D.C. United’s biggest change from 2014 lies in the midfield, which will be anchored by Finish international Markus Halsti. The 30-year-old, who joins from Sweden’s Malmo, has the potential to be a real handyman for Olsen due to his ability to play anywhere in the midfield or in the defense.

“That’s the beauty of him: he can do what you need him to do,” Olsen said of Halsti. “Versatility down the spine is a rare thing, especially with the quality that Markus has. We’re looking forward to seeing where he fits best for us and I’m sure, at times, it’s going to be in both spots (defense and midfield).”

Joining Halsti as a new addition will be Michael Farfan, who comes to the capital after an unsuccessful stint with Cruz Azul. Farfan and Halsti, along with draft pick Migheul Aguilar, join a core group that established themselves last season, including Davy Arnaud, Nick DeLeon, Perry Kitchen and Chris Rolfe.

The forward group is where things start to get interesting, as the team’s two Designated Players, Eddie Johnson and Fabian Espindola, are set to miss time to start the year. Espindola’s time is more definite, as the forward will be suspended for the opening six games, while Johnson’s status remains up in the air due to a medical condition.

In their stead, the goalscoring requirements will lie with veteran forward Chris Pontius, 11-goal-scorer Luis Silva and offseason acquisition Jairo Arrieta, who joins the club following a trade from the Columbus Crew.

Combining those options is sure to be an inexact science for Olsen, who says that the team is still working out which forward unit will be ideal going forward.

“At this point, we’re not sure who the frontrunner is going to be at the start of the season. Fabi’s out for six games,” Olsen said.” If he wasn’t, he’d be in there. Finding that combination is going to be a bit of a process. It’s something we’ve been working on in preseason.

“Arrieta is probably the one true forward out of that mix. Can we get away with two nine-and-a-halfs with a good relationship, like Pontius or Rolfe, or do we need a number nine with Arrieta with someone running off of him? That’s stuff that we’re going to find out.”

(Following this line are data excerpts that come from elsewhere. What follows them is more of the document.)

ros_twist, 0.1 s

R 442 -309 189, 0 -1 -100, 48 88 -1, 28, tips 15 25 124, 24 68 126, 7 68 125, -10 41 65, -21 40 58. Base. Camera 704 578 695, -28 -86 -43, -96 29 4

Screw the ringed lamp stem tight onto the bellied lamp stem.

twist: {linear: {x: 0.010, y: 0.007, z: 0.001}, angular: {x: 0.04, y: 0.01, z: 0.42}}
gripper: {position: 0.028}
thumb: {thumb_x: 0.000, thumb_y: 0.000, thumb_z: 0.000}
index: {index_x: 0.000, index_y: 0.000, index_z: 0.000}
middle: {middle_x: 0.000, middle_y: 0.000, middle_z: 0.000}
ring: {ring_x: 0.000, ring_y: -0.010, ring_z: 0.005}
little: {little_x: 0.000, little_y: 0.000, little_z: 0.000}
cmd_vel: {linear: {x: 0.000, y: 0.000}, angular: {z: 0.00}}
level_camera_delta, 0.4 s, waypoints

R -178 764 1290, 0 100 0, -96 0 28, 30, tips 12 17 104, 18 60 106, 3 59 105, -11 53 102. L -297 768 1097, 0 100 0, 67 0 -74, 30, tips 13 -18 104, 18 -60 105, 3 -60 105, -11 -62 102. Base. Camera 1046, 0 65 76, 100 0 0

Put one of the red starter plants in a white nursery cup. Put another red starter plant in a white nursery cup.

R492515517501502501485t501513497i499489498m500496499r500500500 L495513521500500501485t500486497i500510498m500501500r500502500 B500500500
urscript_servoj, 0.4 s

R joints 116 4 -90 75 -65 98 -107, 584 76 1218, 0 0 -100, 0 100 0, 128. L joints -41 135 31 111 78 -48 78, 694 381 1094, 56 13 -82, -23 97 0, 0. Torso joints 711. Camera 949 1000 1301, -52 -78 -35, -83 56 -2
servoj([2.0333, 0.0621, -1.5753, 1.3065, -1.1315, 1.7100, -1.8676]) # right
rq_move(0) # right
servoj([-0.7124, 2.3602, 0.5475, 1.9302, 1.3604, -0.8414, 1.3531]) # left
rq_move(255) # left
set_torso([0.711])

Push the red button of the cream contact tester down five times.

Overall, 2015 is about building on success and consistency, Olsen says. The 2014 season is over, done and dusted. Now, if D.C. United wants to be counted among the league’s elite, progress will have to be made in the here and now.

“It’s about consistency for me ,” Olsen said, “and which guys, which players and which coaches, putting myself on the hot-seat, can be in the playoffs on a consistent basis. I think that’s what we need to focus on, not just one year, and hopefully, we can start to become that team.

“Anyone can have a good year in this league,” Olsen added. “With the fortunes as they are in MLS, you can have one of those.  The teams that I’m impressed with and the players that I’m impressed with are the guys that are there year-in, year-out in the postseason, and that’s what we’re striving to do now.”

D.C. United XI


  1. As a DCU fan and a Napoli fan, I can’t help but think that my dream acquisition for United this Summer would be Marek Hamsik. He’s two year’s removed from his last-best season in Serie A, and his success under Benitez had been middling at best. The Partenopei are clamoring for a change and he may very well be out this door this year. I truly believe that he’d be a MLS MVP candidate for a years to come (age 27), and would instantly be a positive impact sitting behind whatever forward Olsen trots out. He’s still got the vision, focus and work rate of superstar, and his current salary is only 2.1M euro. Thohir would also get the added bonus of disrupting a Serie A nemesis. The ‘hawk would harken back to DC’s hardcore past. Fugazi’s “Waiting Room” could easily be the United faithful’s underground anthem these past years.

  2. I fully expect DC United to regress to the mean and be slightly below average this year. Hustle, miraculous goal keeping, and a lot of good luck can only take you so far.

  3. Nicely done. The only things I think you’ve overlooked are Perry Kitchen’s quality and importance to this team, and the lack of a solid #2 goalkeeper given Hamid’s recent back troubles — Dykstra showed his lack of quality in Costa Rica. I think DCU will start slowly with Halsti, Silva, and Espindola all missing the start of the season. But if the team can settle into a good groove, I think they will go deep into the playoffs.